How many options can I include in a bit mask?

In this question it was pointed out that:
Using int [for bit mask] is asking for trouble
I have been using an unsigned char to store bitmask flags, but it occurs to me that I will hit low limit since a char is only a byte, thus 8 bits, thus only 8 options in my mask?
enum options{
k1=1<<0,
k2=1<<1,
.... through to k8
}
unsigned char myOption=k2;
Do I simply need to make myOption an int or some other type for example if I wish it to store more than 8 possible options (and combinations of options, of course, hence why I am using the bit mask in the first place)? What's the best type?
If you need an unknown number of 'bits' you could use something like the std::vector<bool> class, see here:
http://www.cplusplus.com/reference/vector/vector-bool/
This is a specialization of the vector class which can pack the bool values using bits, so it is more space efficient than an array of bools (whether you need that extra efficiency is up to you).

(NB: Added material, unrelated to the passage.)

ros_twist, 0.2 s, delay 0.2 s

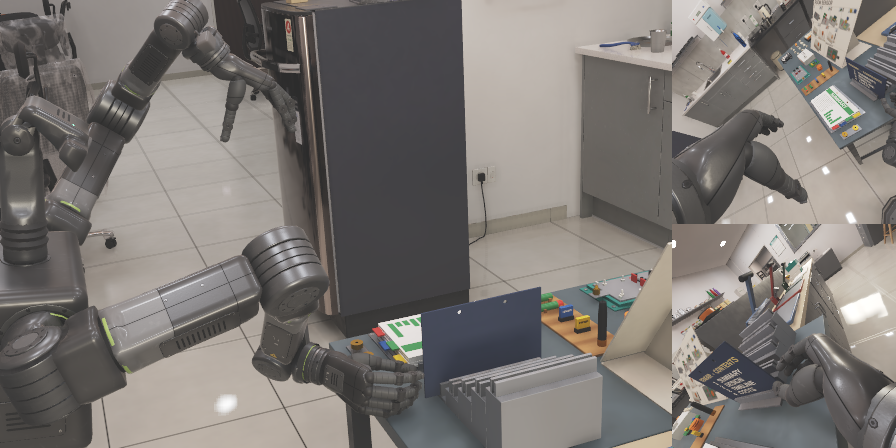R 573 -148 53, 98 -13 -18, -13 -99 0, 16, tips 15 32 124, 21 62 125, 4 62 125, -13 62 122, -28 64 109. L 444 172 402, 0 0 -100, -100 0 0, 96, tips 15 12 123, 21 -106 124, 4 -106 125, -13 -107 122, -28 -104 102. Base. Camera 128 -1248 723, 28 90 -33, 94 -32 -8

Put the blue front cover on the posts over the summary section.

Of course I don't know what your application is, there are many valid reasons for using bitfields. If you are simply storing a bunch of true and false values though, something like an array of bools or this vector of bools might be more easily maintained (it has downsides though of course, you can't test to see if say 3 bits are all set in one operation as you can with masking and bitfields, so it is application specific).
vector<bool> is somewhat controversial though, I think. See: http://howardhinnant.github.io/onvectorbool.html
#include <stdint.h>
This defines types with fixed sizes that are not compiler specific.
int16_t = 16 bits
uint16_t = 16 bits unsigned
int32_t = 32 bits
If you need more than 64 flags you should consider the ::std::vector<> as Wayne Uroda suggested.